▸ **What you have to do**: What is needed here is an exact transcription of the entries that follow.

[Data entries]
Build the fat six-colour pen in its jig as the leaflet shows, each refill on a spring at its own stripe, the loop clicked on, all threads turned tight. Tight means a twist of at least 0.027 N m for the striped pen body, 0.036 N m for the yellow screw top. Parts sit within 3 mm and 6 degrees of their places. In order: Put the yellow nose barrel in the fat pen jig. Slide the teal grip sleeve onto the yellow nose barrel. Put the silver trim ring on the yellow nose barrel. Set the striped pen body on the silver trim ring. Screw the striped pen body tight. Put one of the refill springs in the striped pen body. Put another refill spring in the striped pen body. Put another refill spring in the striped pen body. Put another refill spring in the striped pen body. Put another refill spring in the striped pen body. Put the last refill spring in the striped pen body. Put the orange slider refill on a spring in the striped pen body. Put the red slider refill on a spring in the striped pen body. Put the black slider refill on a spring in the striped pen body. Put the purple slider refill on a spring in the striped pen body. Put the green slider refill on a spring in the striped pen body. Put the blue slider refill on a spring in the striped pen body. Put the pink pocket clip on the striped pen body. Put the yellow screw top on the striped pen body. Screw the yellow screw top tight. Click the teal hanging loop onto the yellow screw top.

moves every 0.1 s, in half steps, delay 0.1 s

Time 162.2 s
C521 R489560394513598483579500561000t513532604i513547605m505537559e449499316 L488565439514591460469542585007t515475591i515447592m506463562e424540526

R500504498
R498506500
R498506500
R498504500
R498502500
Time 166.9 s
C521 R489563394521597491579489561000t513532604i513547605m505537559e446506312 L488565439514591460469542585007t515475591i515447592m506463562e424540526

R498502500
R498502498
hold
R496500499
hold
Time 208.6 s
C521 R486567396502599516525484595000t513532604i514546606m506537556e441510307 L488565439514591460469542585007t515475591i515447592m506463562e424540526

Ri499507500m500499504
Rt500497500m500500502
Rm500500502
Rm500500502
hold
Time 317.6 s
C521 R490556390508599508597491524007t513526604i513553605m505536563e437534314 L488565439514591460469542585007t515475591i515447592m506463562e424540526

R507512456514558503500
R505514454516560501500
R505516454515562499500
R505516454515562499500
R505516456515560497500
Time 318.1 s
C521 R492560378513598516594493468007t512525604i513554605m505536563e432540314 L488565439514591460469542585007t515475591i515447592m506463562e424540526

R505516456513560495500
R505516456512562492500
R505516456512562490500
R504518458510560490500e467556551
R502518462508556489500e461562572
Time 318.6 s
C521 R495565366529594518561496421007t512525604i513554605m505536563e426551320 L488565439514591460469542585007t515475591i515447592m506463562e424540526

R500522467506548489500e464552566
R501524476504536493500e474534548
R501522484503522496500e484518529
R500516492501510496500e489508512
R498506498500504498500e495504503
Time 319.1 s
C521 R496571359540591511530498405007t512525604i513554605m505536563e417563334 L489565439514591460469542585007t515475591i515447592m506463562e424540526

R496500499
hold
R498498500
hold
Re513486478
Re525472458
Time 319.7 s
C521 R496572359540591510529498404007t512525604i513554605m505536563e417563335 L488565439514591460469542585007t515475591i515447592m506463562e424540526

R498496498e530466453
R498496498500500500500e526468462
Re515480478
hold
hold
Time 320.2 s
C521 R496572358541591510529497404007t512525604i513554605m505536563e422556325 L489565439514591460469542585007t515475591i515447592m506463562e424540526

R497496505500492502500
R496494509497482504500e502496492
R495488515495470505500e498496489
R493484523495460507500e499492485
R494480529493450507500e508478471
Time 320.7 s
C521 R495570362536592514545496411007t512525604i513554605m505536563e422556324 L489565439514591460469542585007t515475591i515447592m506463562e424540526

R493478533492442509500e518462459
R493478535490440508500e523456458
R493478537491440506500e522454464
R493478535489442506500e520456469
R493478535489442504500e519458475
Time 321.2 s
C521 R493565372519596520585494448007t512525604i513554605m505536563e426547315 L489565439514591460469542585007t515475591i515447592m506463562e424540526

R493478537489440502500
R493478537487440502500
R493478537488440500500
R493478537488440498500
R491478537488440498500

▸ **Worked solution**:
Build the fat six-colour pen in its jig as the leaflet shows, each refill on a spring at its own stripe, the loop clicked on, all threads turned tight. Tight means a twist of at least 0.027 N m for the striped pen body, 0.036 N m for the yellow screw top. Parts sit within 3 mm and 6 degrees of their places. In order: Put the yellow nose barrel in the fat pen jig. Slide the teal grip sleeve onto the yellow nose barrel. Put the silver trim ring on the yellow nose barrel. Set the striped pen body on the silver trim ring. Screw the striped pen body tight. Put one of the refill springs in the striped pen body. Put another refill spring in the striped pen body. Put another refill spring in the striped pen body. Put another refill spring in the striped pen body. Put another refill spring in the striped pen body. Put the last refill spring in the striped pen body. Put the orange slider refill on a spring in the striped pen body. Put the red slider refill on a spring in the striped pen body. Put the black slider refill on a spring in the striped pen body. Put the purple slider refill on a spring in the striped pen body. Put the green slider refill on a spring in the striped pen body. Put the blue slider refill on a spring in the striped pen body. Put the pink pocket clip on the striped pen body. Put the yellow screw top on the striped pen body. Screw the yellow screw top tight. Click the teal hanging loop onto the yellow screw top.

moves every 0.1 s, in half steps, delay 0.1 s

Time 162.2 s
C521 R489560394513598483579500561000t513532604i513547605m505537559e449499316 L488565439514591460469542585007t515475591i515447592m506463562e424540526

R500504498
R498506500
R498506500
R498504500
R498502500
Time 166.9 s
C521 R489563394521597491579489561000t513532604i513547605m505537559e446506312 L488565439514591460469542585007t515475591i515447592m506463562e424540526

R498502500
R498502498
hold
R496500499
hold
Time 208.6 s
C521 R486567396502599516525484595000t513532604i514546606m506537556e441510307 L488565439514591460469542585007t515475591i515447592m506463562e424540526

Ri499507500m500499504
Rt500497500m500500502
Rm500500502
Rm500500502
hold
Time 317.6 s
C521 R490556390508599508597491524007t513526604i513553605m505536563e437534314 L488565439514591460469542585007t515475591i515447592m506463562e424540526

R507512456514558503500
R505514454516560501500
R505516454515562499500
R505516454515562499500
R505516456515560497500
Time 318.1 s
C521 R492560378513598516594493468007t512525604i513554605m505536563e432540314 L488565439514591460469542585007t515475591i515447592m506463562e424540526

R505516456513560495500
R505516456512562492500
R505516456512562490500
R504518458510560490500e467556551
R502518462508556489500e461562572
Time 318.6 s
C521 R495565366529594518561496421007t512525604i513554605m505536563e426551320 L488565439514591460469542585007t515475591i515447592m506463562e424540526

R500522467506548489500e464552566
R501524476504536493500e474534548
R501522484503522496500e484518529
R500516492501510496500e489508512
R498506498500504498500e495504503
Time 319.1 s
C521 R496571359540591511530498405007t512525604i513554605m505536563e417563334 L489565439514591460469542585007t515475591i515447592m506463562e424540526

R496500499
hold
R498498500
hold
Re513486478
Re525472458
Time 319.7 s
C521 R496572359540591510529498404007t512525604i513554605m505536563e417563335 L488565439514591460469542585007t515475591i515447592m506463562e424540526

R498496498e530466453
R498496498500500500500e526468462
Re515480478
hold
hold
Time 320.2 s
C521 R496572358541591510529497404007t512525604i513554605m505536563e422556325 L489565439514591460469542585007t515475591i515447592m506463562e424540526

R497496505500492502500
R496494509497482504500e502496492
R495488515495470505500e498496489
R493484523495460507500e499492485
R494480529493450507500e508478471
Time 320.7 s
C521 R495570362536592514545496411007t512525604i513554605m505536563e422556324 L489565439514591460469542585007t515475591i515447592m506463562e424540526

R493478533492442509500e518462459
R493478535490440508500e523456458
R493478537491440506500e522454464
R493478535489442506500e520456469
R493478535489442504500e519458475
Time 321.2 s
C521 R493565372519596520585494448007t512525604i513554605m505536563e426547315 L489565439514591460469542585007t515475591i515447592m506463562e424540526

R493478537489440502500
R493478537487440502500
R493478537488440500500
R493478537488440498500
R491478537488440498500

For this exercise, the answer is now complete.